A flurry of add-on processor startups think there is a gap between X86 CPUs and GPUs that DPUs (data processing units) can fill.
Advocates claim DPUs boost application performance by offloading storage, networking and other dedicated tasks from the general purpose X86 processor.
Suppliers such as ScaleFlux, NGD, Eideticom and Nyriad are building computational storage systems – in essence, drives with on-board processors. Pensando has developed a networking and storage processing chip which is used by NetApp and Fungible is building a composable security and storage processing device.

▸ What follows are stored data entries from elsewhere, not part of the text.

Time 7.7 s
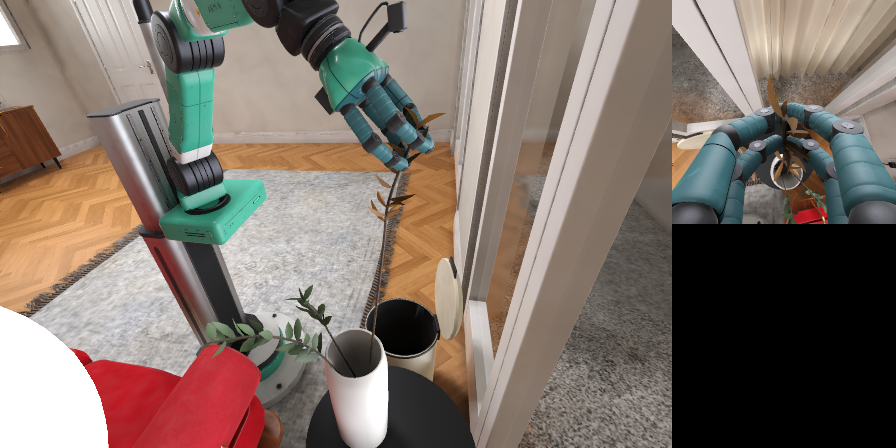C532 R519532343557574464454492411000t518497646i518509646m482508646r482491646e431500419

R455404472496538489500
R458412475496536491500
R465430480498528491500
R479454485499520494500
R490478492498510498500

A processing gap has opened up, according to Pradeep Sindhu, Fungible co-founder and CEO. GPUs have demonstrated that certain specialised processing tasks can be better carried out by dedicated hardware which is many times faster than an X86 CPU. The idea of Smart NICs, host bus adapters and Ethernet NICs with on-board, offload processors for TCP/IP offload and data plane acceleration, have educated us all that X86 servers can do with help in handling certain workloads.
In a press briefing this week, Sindhu outlined a four-pronged general data centre infrastructure problem.
- Moore’s Law is slowing and the X86 speed improvement rate is slowing while data centre workloads are increasing.
- The volume of internal, east-west networking traffic in data centres is increasing.
- Data sets are increasing in size as people realise that, with AI and analysis tasks, the bigger the data set, the better the data. Big data needs to be sharded across hundreds of servers, which leads to even more east-west traffic.
- Security attacks are growing.
These issues are making data interchange between data centre nodes inefficient. For instance, an X86 server is good at application processing but not at data-centric processing, Sindhu argues. The latter is characterised by all of the work coming across network links, by IO dominating arithmetic and logic, and by multiple contexts which require a much higher rate of context-switching than typical applications.
Also, many analytics and columnar database workloads involve streaming data that need filtering for joins and map reduce sorting – data-centric computation, in other words. Neither GPUs nor X86 nor ARM CPUs can do this data-centric processing efficiently. Hence the need for dedicated DPU, Sindhu said.
DPUs can be pooled for use by CPUs and GPUs and should be programmable in a high-level language like C, according to Sindhu. They can also disaggregate server resources such as DRAM, Optane and SSDs and pool them for use in dynamically-composed servers. Fungible is thus both a network/storage/security DPU developer and a composable systems developer.
It’s as if Fungible architected a DPU to perform data-centric work and then realised that composable systems were instantiated and torn down using data-centric instructions too.
A Fungible white paper explains its ideas in more detail and a video provides an easy-to-digest intro.
We understand the company will launching its first products later this year and look forward to finding out more about their design, their performance and route to market.